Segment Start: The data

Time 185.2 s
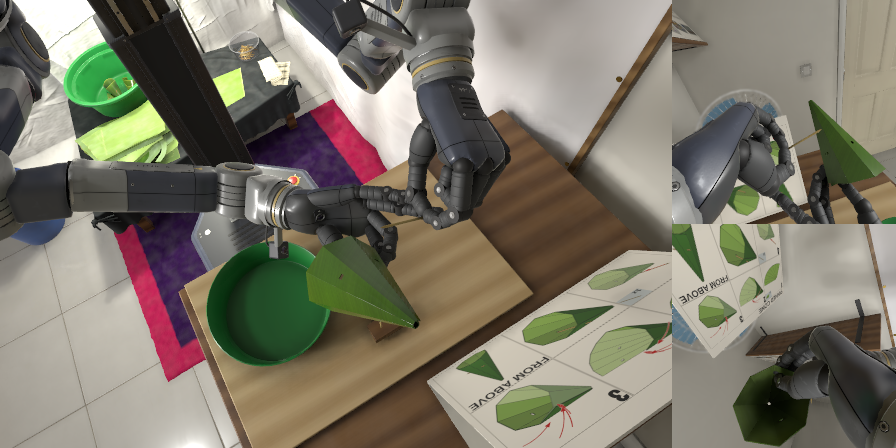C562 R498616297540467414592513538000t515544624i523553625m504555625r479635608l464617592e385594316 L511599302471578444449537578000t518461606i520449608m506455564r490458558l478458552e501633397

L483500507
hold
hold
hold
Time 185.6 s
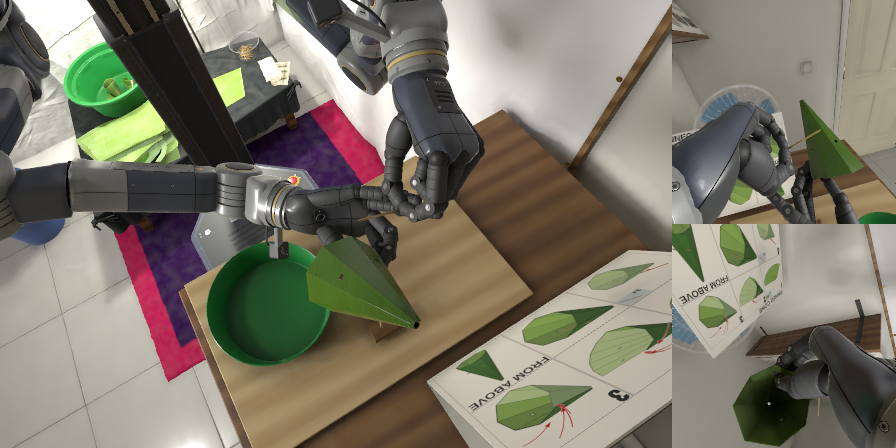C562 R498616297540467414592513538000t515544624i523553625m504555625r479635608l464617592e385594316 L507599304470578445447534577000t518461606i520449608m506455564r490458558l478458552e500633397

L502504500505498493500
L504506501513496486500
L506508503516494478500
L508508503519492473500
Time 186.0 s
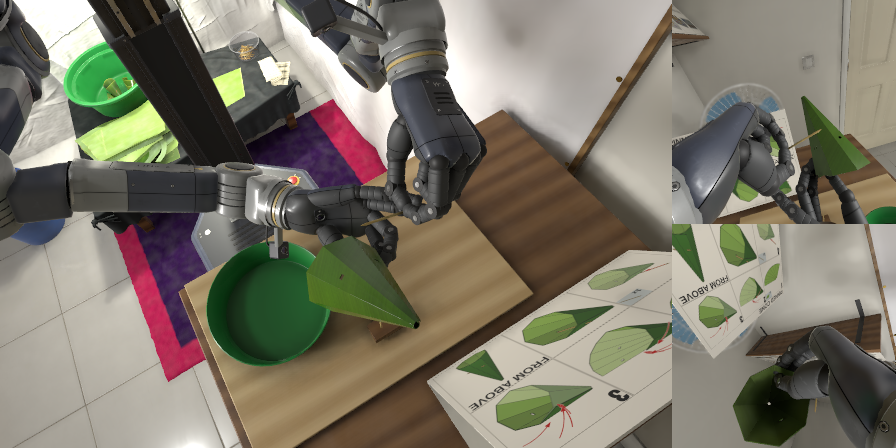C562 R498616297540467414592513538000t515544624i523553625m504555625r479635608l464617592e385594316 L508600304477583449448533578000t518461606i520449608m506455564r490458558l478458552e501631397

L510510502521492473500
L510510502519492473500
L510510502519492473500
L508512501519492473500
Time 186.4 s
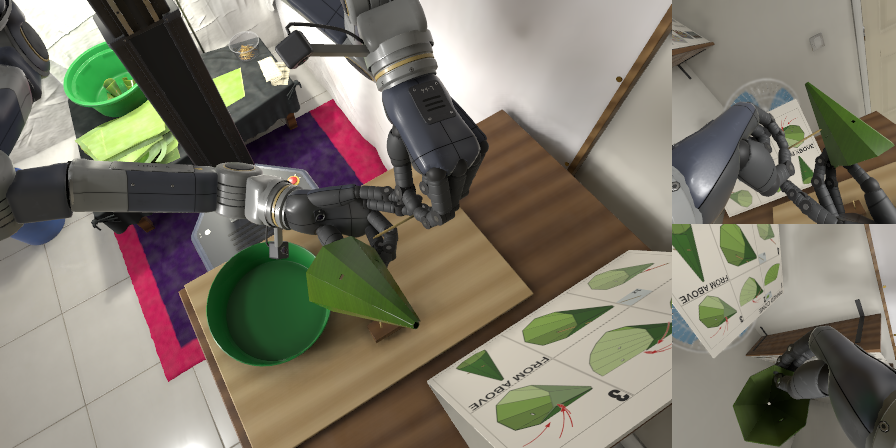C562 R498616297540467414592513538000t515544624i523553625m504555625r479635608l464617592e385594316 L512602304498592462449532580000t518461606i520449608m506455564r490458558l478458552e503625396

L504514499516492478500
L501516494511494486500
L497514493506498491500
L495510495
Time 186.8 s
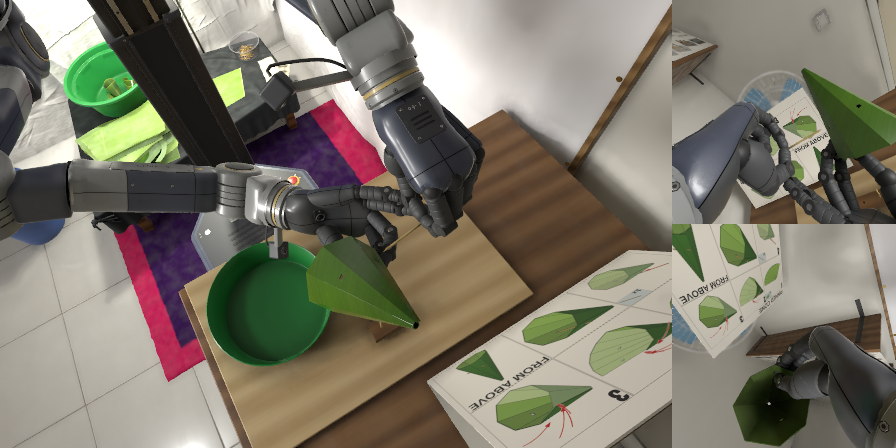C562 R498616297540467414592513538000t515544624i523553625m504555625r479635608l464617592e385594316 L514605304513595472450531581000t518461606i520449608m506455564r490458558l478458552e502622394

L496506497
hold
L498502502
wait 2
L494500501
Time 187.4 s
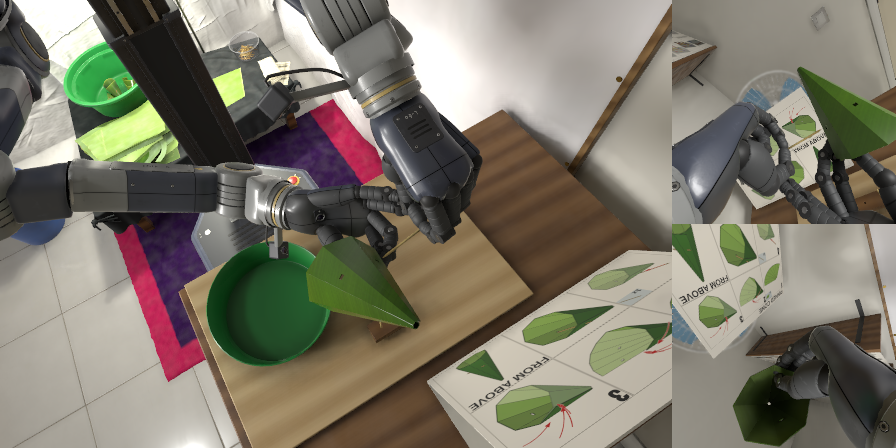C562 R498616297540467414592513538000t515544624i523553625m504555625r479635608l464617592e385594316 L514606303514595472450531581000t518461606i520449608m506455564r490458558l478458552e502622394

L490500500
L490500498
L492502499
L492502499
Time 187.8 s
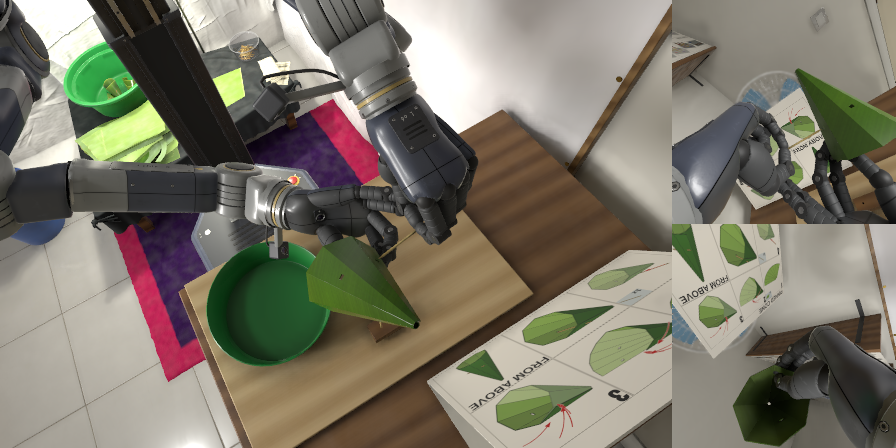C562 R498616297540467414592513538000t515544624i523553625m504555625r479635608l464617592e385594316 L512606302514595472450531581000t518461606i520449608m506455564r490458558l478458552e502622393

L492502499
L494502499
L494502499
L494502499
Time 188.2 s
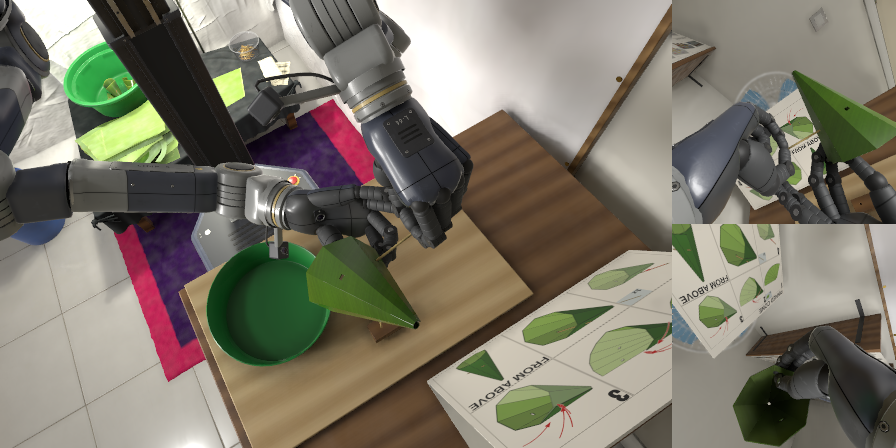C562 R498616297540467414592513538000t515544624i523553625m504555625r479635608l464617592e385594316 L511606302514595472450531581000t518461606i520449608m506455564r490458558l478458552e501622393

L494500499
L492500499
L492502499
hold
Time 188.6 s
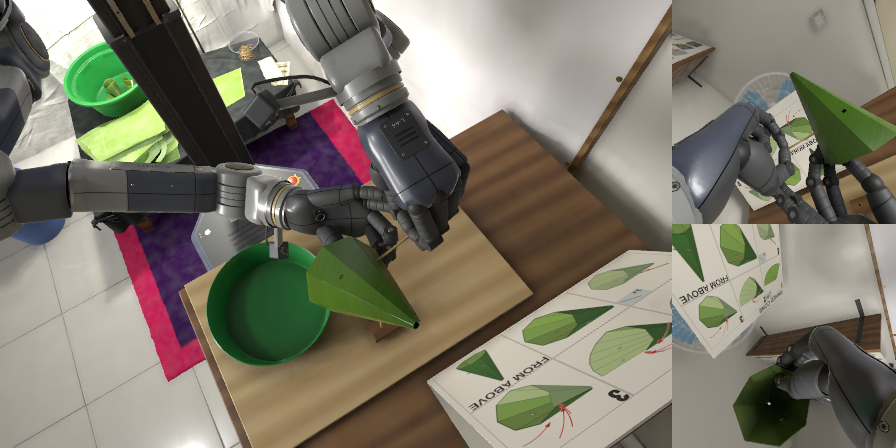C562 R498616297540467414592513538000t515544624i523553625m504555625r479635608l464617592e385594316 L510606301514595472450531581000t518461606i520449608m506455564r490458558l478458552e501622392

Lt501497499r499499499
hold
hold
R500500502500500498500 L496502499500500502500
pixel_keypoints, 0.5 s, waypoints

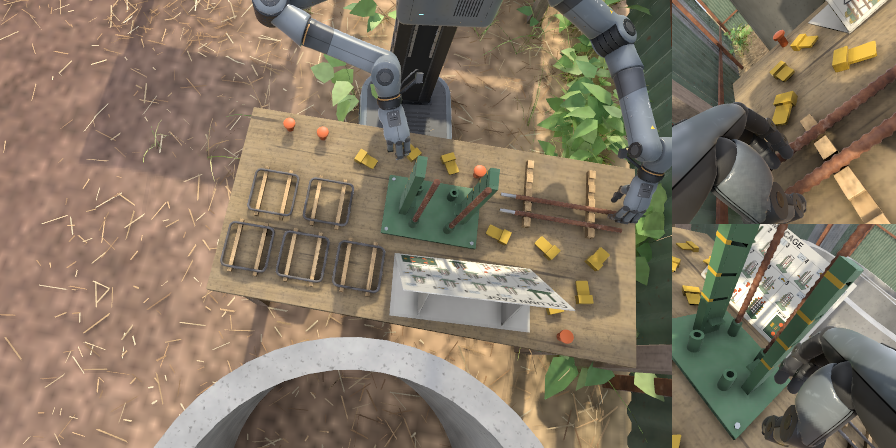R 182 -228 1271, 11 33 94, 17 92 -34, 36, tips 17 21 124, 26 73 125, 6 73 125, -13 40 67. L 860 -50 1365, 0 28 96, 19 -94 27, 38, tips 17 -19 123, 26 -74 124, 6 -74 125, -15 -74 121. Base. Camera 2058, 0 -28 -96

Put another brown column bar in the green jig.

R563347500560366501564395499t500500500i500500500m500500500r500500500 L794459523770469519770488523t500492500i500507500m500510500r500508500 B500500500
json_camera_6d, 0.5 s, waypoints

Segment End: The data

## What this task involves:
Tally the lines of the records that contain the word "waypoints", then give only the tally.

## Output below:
2